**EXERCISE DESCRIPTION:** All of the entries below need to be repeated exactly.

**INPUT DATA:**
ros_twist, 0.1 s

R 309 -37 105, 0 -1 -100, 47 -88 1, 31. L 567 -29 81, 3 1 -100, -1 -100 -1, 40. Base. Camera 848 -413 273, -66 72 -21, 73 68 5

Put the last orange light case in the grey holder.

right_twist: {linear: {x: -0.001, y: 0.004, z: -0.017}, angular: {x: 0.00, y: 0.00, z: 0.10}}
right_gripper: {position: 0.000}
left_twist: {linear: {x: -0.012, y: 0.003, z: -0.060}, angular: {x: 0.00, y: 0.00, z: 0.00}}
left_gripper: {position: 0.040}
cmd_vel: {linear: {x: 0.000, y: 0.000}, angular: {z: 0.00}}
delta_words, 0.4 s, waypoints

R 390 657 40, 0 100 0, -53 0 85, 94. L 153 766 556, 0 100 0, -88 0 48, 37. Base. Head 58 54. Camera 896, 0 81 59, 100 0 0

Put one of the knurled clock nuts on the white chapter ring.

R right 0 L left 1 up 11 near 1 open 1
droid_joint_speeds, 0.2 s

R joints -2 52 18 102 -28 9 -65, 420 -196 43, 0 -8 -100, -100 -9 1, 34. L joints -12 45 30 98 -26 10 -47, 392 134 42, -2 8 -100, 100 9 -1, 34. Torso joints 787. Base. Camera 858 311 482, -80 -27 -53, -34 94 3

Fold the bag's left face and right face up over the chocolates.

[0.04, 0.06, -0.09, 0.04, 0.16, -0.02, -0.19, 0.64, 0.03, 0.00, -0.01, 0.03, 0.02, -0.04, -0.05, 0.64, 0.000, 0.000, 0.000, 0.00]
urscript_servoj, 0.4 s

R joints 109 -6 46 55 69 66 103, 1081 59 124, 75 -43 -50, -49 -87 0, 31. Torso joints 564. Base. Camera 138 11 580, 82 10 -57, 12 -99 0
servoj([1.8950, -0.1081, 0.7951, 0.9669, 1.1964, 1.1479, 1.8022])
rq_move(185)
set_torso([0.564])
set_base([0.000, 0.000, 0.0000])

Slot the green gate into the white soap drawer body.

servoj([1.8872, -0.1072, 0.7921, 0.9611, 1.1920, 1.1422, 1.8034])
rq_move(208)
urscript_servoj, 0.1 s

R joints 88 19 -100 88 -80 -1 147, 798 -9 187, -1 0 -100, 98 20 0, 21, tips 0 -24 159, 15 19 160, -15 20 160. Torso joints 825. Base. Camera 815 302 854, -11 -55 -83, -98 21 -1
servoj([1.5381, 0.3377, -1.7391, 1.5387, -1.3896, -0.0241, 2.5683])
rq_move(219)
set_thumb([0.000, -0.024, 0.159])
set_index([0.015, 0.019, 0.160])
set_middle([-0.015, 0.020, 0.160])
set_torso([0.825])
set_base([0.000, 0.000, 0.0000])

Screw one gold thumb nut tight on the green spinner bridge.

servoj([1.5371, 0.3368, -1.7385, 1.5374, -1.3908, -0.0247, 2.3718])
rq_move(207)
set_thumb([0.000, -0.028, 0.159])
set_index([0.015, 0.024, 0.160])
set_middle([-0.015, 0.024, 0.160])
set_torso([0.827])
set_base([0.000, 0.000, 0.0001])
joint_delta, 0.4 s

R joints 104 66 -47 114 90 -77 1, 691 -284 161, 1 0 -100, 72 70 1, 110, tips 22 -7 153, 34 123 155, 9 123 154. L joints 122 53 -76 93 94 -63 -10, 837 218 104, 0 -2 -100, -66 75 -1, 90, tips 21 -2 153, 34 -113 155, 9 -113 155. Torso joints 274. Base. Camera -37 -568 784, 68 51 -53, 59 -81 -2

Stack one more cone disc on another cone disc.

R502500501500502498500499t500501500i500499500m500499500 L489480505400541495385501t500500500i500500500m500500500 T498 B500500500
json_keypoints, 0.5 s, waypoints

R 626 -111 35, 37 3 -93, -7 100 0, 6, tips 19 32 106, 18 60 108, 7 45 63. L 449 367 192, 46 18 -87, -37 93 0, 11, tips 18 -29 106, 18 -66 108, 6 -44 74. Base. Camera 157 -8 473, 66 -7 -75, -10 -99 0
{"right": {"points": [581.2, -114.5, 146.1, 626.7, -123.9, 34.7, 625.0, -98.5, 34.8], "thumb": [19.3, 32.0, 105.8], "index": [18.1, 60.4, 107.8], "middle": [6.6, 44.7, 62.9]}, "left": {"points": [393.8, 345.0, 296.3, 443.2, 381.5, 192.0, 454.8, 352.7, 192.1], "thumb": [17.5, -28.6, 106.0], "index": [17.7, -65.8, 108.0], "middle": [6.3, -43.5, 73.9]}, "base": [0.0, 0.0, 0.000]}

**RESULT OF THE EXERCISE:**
ros_twist, 0.1 s

R 309 -37 105, 0 -1 -100, 47 -88 1, 31. L 567 -29 81, 3 1 -100, -1 -100 -1, 40. Base. Camera 848 -413 273, -66 72 -21, 73 68 5

Put the last orange light case in the grey holder.

right_twist: {linear: {x: -0.001, y: 0.004, z: -0.017}, angular: {x: 0.00, y: 0.00, z: 0.10}}
right_gripper: {position: 0.000}
left_twist: {linear: {x: -0.012, y: 0.003, z: -0.060}, angular: {x: 0.00, y: 0.00, z: 0.00}}
left_gripper: {position: 0.040}
cmd_vel: {linear: {x: 0.000, y: 0.000}, angular: {z: 0.00}}
delta_words, 0.4 s, waypoints

R 390 657 40, 0 100 0, -53 0 85, 94. L 153 766 556, 0 100 0, -88 0 48, 37. Base. Head 58 54. Camera 896, 0 81 59, 100 0 0

Put one of the knurled clock nuts on the white chapter ring.

R right 0 L left 1 up 11 near 1 open 1
droid_joint_speeds, 0.2 s

R joints -2 52 18 102 -28 9 -65, 420 -196 43, 0 -8 -100, -100 -9 1, 34. L joints -12 45 30 98 -26 10 -47, 392 134 42, -2 8 -100, 100 9 -1, 34. Torso joints 787. Base. Camera 858 311 482, -80 -27 -53, -34 94 3

Fold the bag's left face and right face up over the chocolates.

[0.04, 0.06, -0.09, 0.04, 0.16, -0.02, -0.19, 0.64, 0.03, 0.00, -0.01, 0.03, 0.02, -0.04, -0.05, 0.64, 0.000, 0.000, 0.000, 0.00]
urscript_servoj, 0.4 s

R joints 109 -6 46 55 69 66 103, 1081 59 124, 75 -43 -50, -49 -87 0, 31. Torso joints 564. Base. Camera 138 11 580, 82 10 -57, 12 -99 0
servoj([1.8950, -0.1081, 0.7951, 0.9669, 1.1964, 1.1479, 1.8022])
rq_move(185)
set_torso([0.564])
set_base([0.000, 0.000, 0.0000])

Slot the green gate into the white soap drawer body.

servoj([1.8872, -0.1072, 0.7921, 0.9611, 1.1920, 1.1422, 1.8034])
rq_move(208)
urscript_servoj, 0.1 s

R joints 88 19 -100 88 -80 -1 147, 798 -9 187, -1 0 -100, 98 20 0, 21, tips 0 -24 159, 15 19 160, -15 20 160. Torso joints 825. Base. Camera 815 302 854, -11 -55 -83, -98 21 -1
servoj([1.5381, 0.3377, -1.7391, 1.5387, -1.3896, -0.0241, 2.5683])
rq_move(219)
set_thumb([0.000, -0.024, 0.159])
set_index([0.015, 0.019, 0.160])
set_middle([-0.015, 0.020, 0.160])
set_torso([0.825])
set_base([0.000, 0.000, 0.0000])

Screw one gold thumb nut tight on the green spinner bridge.

servoj([1.5371, 0.3368, -1.7385, 1.5374, -1.3908, -0.0247, 2.3718])
rq_move(207)
set_thumb([0.000, -0.028, 0.159])
set_index([0.015, 0.024, 0.160])
set_middle([-0.015, 0.024, 0.160])
set_torso([0.827])
set_base([0.000, 0.000, 0.0001])
joint_delta, 0.4 s

R joints 104 66 -47 114 90 -77 1, 691 -284 161, 1 0 -100, 72 70 1, 110, tips 22 -7 153, 34 123 155, 9 123 154. L joints 122 53 -76 93 94 -63 -10, 837 218 104, 0 -2 -100, -66 75 -1, 90, tips 21 -2 153, 34 -113 155, 9 -113 155. Torso joints 274. Base. Camera -37 -568 784, 68 51 -53, 59 -81 -2

Stack one more cone disc on another cone disc.

R502500501500502498500499t500501500i500499500m500499500 L489480505400541495385501t500500500i500500500m500500500 T498 B500500500
json_keypoints, 0.5 s, waypoints

R 626 -111 35, 37 3 -93, -7 100 0, 6, tips 19 32 106, 18 60 108, 7 45 63. L 449 367 192, 46 18 -87, -37 93 0, 11, tips 18 -29 106, 18 -66 108, 6 -44 74. Base. Camera 157 -8 473, 66 -7 -75, -10 -99 0
{"right": {"points": [581.2, -114.5, 146.1, 626.7, -123.9, 34.7, 625.0, -98.5, 34.8], "thumb": [19.3, 32.0, 105.8], "index": [18.1, 60.4, 107.8], "middle": [6.6, 44.7, 62.9]}, "left": {"points": [393.8, 345.0, 296.3, 443.2, 381.5, 192.0, 454.8, 352.7, 192.1], "thumb": [17.5, -28.6, 106.0], "index": [17.7, -65.8, 108.0], "middle": [6.3, -43.5, 73.9]}, "base": [0.0, 0.0, 0.000]}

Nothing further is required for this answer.